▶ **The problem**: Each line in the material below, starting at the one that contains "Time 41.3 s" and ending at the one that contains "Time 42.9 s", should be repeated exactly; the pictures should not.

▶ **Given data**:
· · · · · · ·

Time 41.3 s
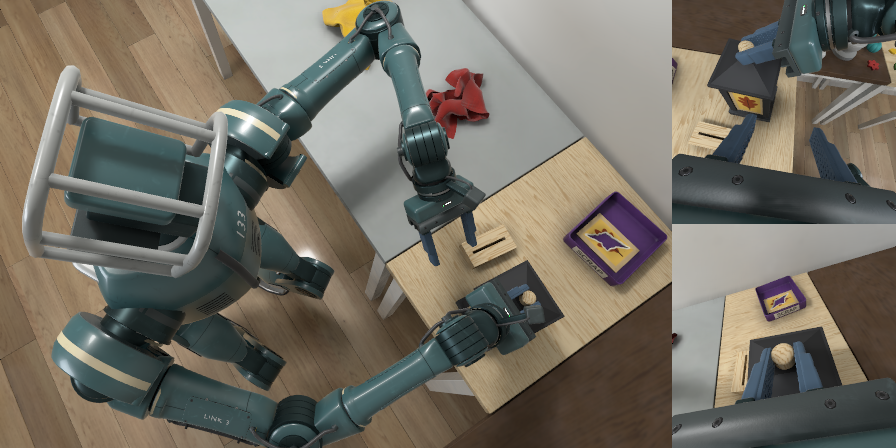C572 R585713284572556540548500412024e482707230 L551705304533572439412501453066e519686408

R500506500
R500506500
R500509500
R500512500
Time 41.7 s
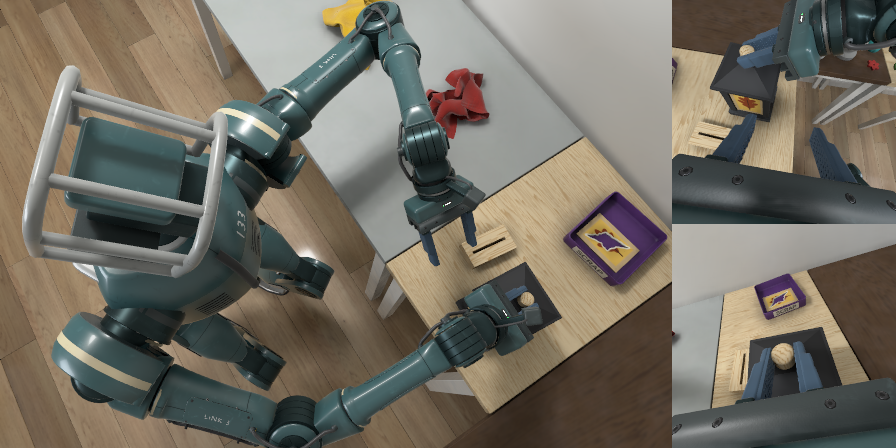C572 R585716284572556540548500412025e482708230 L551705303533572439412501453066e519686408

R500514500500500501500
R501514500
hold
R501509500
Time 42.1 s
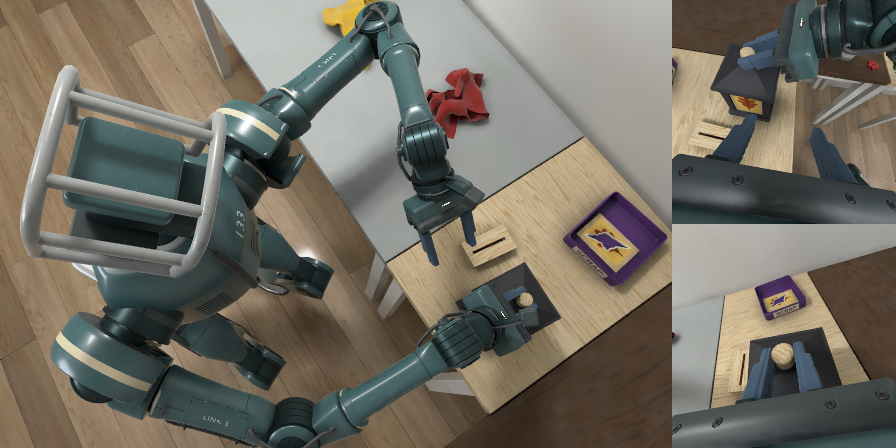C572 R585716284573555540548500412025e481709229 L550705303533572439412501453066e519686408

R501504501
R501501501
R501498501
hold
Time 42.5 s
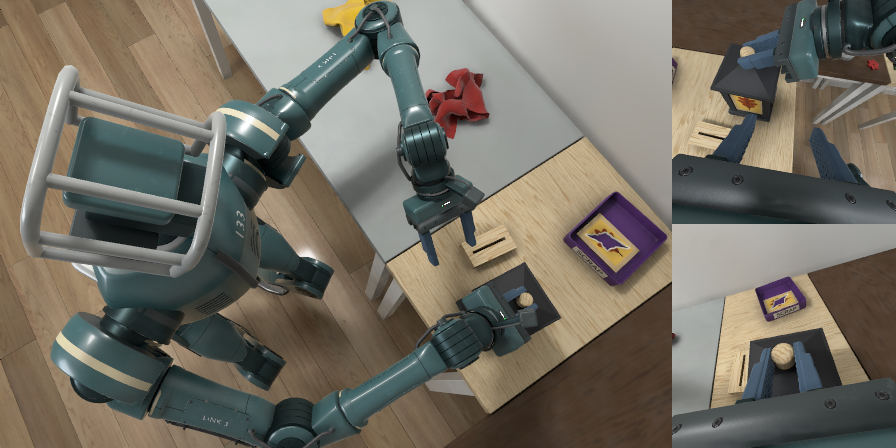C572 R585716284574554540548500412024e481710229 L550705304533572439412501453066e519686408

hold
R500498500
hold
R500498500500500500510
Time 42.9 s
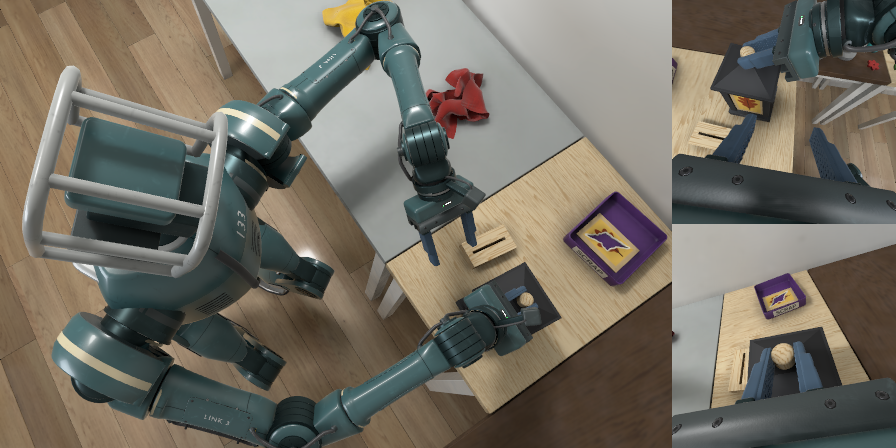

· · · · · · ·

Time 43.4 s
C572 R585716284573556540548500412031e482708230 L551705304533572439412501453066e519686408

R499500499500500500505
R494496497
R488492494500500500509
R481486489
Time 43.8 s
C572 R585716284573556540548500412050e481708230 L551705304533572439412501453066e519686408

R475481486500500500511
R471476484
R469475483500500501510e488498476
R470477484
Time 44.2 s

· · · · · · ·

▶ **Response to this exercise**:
Time 41.3 s
C572 R585713284572556540548500412024e482707230 L551705304533572439412501453066e519686408

R500506500
R500506500
R500509500
R500512500
Time 41.7 s
C572 R585716284572556540548500412025e482708230 L551705303533572439412501453066e519686408

R500514500500500501500
R501514500
hold
R501509500
Time 42.1 s
C572 R585716284573555540548500412025e481709229 L550705303533572439412501453066e519686408

R501504501
R501501501
R501498501
hold
Time 42.5 s
C572 R585716284574554540548500412024e481710229 L550705304533572439412501453066e519686408

hold
R500498500
hold
R500498500500500500510
Time 42.9 s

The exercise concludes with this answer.